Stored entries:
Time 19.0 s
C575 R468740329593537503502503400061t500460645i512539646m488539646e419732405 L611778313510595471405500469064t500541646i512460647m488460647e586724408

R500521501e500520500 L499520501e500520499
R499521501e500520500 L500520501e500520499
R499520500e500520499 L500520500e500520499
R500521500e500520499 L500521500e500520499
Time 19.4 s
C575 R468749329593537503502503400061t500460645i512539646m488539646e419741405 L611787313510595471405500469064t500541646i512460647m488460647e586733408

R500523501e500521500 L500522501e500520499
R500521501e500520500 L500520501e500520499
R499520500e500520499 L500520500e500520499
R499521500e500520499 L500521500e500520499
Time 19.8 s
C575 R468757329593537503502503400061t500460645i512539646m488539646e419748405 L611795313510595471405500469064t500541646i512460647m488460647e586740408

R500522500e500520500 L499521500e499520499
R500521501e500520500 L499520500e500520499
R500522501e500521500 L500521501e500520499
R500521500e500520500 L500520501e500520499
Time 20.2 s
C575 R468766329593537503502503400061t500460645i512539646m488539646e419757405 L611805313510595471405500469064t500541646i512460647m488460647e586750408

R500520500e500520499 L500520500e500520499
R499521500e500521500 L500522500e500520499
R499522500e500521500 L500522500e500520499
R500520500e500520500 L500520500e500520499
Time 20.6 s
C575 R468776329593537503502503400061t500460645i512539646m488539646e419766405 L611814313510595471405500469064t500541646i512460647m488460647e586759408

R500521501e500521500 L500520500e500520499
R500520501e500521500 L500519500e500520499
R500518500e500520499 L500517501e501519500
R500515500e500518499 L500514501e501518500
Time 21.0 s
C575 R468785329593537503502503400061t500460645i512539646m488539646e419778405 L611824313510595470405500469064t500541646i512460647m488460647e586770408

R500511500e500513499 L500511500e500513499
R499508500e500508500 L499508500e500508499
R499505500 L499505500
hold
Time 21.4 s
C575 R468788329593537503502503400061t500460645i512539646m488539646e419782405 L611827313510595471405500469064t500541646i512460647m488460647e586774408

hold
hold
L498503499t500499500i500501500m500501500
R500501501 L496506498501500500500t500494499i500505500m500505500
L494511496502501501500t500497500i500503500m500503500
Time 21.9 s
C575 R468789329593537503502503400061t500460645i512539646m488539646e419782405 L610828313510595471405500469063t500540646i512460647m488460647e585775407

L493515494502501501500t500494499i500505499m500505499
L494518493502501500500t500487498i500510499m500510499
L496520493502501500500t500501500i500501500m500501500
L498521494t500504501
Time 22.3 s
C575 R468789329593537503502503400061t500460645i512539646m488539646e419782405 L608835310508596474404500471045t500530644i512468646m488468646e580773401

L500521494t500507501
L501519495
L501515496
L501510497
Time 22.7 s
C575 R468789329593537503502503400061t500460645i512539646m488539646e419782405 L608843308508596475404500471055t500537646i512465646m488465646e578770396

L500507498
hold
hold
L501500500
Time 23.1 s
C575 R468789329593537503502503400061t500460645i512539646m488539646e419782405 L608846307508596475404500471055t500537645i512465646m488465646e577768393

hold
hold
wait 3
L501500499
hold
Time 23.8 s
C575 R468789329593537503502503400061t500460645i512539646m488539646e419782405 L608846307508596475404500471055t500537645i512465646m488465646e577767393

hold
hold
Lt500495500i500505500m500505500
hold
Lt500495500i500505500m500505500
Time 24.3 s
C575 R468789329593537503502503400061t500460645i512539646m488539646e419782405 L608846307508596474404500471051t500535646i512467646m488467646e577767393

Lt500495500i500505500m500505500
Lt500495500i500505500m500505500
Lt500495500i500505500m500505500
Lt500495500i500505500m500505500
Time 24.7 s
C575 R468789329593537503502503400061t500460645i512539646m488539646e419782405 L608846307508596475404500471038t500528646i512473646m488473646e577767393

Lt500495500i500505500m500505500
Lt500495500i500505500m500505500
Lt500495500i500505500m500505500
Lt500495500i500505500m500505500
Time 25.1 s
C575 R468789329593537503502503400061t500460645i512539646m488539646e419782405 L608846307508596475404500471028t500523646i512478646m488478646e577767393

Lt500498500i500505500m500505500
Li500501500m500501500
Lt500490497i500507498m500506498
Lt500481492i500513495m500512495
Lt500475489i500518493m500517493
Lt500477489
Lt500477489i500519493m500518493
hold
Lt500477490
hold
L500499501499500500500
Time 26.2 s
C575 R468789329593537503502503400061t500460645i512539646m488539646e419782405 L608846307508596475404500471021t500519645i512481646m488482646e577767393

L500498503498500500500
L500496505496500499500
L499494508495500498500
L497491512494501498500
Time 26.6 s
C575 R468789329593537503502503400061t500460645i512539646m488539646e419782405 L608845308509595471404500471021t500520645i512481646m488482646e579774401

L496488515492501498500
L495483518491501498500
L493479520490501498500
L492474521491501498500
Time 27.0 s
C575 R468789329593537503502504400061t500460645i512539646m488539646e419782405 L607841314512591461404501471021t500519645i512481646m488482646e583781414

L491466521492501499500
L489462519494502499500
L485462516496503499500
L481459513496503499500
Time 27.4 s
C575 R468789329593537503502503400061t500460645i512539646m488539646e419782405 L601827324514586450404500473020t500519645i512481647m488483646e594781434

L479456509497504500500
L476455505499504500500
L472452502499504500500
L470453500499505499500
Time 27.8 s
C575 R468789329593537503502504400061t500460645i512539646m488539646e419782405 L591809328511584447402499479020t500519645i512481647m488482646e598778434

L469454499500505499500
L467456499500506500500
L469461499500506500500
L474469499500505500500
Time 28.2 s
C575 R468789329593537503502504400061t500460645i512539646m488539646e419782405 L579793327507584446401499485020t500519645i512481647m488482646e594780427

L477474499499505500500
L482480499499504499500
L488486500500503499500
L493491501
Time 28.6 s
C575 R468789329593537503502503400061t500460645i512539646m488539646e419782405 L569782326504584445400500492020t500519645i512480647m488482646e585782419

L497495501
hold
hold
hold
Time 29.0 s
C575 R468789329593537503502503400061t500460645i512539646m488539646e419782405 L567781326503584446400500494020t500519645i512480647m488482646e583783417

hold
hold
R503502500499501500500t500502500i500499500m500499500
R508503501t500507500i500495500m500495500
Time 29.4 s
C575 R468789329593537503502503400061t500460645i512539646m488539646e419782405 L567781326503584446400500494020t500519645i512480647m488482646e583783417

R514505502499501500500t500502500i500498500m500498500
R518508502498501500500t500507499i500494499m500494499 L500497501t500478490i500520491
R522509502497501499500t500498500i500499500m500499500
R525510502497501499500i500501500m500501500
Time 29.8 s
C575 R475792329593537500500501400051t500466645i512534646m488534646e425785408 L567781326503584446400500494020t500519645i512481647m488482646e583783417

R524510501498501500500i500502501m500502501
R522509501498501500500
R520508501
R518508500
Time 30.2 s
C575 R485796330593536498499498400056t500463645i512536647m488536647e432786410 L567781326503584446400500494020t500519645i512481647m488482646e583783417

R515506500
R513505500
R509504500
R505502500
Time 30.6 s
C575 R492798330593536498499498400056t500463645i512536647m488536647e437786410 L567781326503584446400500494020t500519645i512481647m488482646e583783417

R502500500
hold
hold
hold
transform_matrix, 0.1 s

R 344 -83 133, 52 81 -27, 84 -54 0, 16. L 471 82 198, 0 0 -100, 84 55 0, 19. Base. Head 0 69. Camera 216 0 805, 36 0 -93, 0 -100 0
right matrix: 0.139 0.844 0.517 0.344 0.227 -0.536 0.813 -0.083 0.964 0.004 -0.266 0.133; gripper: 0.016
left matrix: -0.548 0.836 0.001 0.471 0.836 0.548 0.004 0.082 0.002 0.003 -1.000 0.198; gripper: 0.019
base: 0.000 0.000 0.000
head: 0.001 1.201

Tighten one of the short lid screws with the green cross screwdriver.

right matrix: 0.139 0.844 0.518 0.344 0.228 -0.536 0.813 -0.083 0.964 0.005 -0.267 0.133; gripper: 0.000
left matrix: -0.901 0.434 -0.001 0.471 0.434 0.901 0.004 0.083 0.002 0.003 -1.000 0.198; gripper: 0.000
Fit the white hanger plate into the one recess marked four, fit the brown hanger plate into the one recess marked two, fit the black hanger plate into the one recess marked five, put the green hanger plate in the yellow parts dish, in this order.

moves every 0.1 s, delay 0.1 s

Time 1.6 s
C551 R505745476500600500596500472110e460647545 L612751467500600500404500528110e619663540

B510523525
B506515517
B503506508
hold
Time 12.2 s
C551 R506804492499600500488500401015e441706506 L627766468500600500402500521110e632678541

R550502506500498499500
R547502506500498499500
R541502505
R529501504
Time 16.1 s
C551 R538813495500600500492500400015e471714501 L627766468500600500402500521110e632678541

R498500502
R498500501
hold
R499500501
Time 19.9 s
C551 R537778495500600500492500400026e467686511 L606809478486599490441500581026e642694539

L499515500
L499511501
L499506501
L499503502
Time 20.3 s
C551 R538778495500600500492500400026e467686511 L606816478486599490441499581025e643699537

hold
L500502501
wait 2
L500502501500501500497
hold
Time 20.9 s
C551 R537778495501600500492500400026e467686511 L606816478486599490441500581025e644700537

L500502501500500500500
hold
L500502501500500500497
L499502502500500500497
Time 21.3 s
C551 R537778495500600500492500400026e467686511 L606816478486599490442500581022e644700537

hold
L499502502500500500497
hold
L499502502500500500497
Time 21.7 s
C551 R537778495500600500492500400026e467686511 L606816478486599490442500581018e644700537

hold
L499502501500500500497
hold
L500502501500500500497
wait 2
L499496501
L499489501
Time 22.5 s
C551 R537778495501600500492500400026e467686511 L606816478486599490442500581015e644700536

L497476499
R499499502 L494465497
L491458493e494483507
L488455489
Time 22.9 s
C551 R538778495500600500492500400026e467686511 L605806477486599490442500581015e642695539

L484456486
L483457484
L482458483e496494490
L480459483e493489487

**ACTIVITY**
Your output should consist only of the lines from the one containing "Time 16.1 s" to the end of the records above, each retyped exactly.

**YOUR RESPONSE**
Time 16.1 s
C551 R538813495500600500492500400015e471714501 L627766468500600500402500521110e632678541

R498500502
R498500501
hold
R499500501
Time 19.9 s
C551 R537778495500600500492500400026e467686511 L606809478486599490441500581026e642694539

L499515500
L499511501
L499506501
L499503502
Time 20.3 s
C551 R538778495500600500492500400026e467686511 L606816478486599490441499581025e643699537

hold
L500502501
wait 2
L500502501500501500497
hold
Time 20.9 s
C551 R537778495501600500492500400026e467686511 L606816478486599490441500581025e644700537

L500502501500500500500
hold
L500502501500500500497
L499502502500500500497
Time 21.3 s
C551 R537778495500600500492500400026e467686511 L606816478486599490442500581022e644700537

hold
L499502502500500500497
hold
L499502502500500500497
Time 21.7 s
C551 R537778495500600500492500400026e467686511 L606816478486599490442500581018e644700537

hold
L499502501500500500497
hold
L500502501500500500497
wait 2
L499496501
L499489501
Time 22.5 s
C551 R537778495501600500492500400026e467686511 L606816478486599490442500581015e644700536

L497476499
R499499502 L494465497
L491458493e494483507
L488455489
Time 22.9 s
C551 R538778495500600500492500400026e467686511 L605806477486599490442500581015e642695539

L484456486
L483457484
L482458483e496494490
L480459483e493489487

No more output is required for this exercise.